Beyond the public areas lay a massive mail processing operation. The central workroom was a labyrinth of machines as mail flew along conveyor belts and chutes. Almost 120,000 feet of space of the building was reserved for processing mail. The new city post office began operations by Sunday, September 6, 1914 and on September 28, Postmaster Praeger opened the entire building up to the public from 8-10pm. Praeger put on quite a show. The city’s postal employee orchestra provided music as visitors were guided through the main sorting floor.
The building served as the city’s central post office from its opening date in September 1914 to September 1986, when overwhelming mail volumes and the need for larger processing space meant a move of the operations to a large building just to the northeast. During its time as the city’s central post office, the building underwent two major changes. In 1932-1935 an addition to the structure was made on its north side. In the late 1950s the building underwent an extensive interior remodeling that “modernized” not only the processing space, but the public lobby as well. A lower ceiling was placed in the lobby, the writing tables and lights removed. The clerk windows were closed and clerk-staffed counters were placed in the lobby, along with a variety of “do it yourself” machines that allowed customers to purchase stamps and other materials without waiting in line. While the changes may have modernized mail processing in the building, they were an architectural blight.
After central mail operations moved out of the building in 1986, the U.S. Postal Service began a major renovation of the building, including restoring the lobby to its original design. A glass-enclosed atrium was created and became the central feature of the National Postal Museum. The original USPS renovation plan included adding two and a half floors to the building that could be rented out to shops and restaurants for revenue. But, that part of the plan was rejected by the National Capital Planning Commission in 1987.
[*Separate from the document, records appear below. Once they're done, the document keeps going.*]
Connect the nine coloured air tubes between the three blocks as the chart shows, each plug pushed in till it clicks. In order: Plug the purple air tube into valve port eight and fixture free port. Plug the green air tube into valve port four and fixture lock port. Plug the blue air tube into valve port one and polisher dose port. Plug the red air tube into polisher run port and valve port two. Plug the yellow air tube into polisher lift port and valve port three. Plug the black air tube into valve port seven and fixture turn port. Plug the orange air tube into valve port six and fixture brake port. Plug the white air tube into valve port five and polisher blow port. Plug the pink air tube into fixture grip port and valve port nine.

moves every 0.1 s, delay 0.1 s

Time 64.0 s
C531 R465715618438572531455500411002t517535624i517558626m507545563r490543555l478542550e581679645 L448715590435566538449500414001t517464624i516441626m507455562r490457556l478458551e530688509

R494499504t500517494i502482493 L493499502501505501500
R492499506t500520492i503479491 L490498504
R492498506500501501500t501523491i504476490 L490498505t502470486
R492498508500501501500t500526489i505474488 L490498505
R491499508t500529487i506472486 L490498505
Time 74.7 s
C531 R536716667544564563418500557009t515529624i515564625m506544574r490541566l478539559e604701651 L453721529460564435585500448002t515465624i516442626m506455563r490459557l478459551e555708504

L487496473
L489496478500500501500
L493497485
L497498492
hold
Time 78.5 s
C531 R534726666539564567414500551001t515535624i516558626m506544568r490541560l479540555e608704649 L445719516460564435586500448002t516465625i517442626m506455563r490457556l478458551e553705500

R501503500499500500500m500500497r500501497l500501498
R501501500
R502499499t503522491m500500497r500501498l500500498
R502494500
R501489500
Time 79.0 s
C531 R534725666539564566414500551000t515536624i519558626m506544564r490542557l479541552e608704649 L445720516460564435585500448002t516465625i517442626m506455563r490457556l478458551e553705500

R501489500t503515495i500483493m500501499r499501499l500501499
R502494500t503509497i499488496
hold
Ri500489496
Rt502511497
The final renovation cost $193 million and included office space for several federal groups, the Bureau of Labor Statistics occupying the bulk of that space. Old office spaces to the south of the public lobby were left empty for a few years after the building opened, and were used from time to time by the museum for public programs and events. A brew pub occupied the space for a number of years before it was turned over to the museum for what is now the William H. Gross Stamp Gallery. Throughout the building’s existence, a post office continued to operate out of it, even during the years of the last renovation in the 1980s-1990s.
1) Washington Times, Bids for the New Postoffice Opened at the Treasury, October 10, 1911, front page.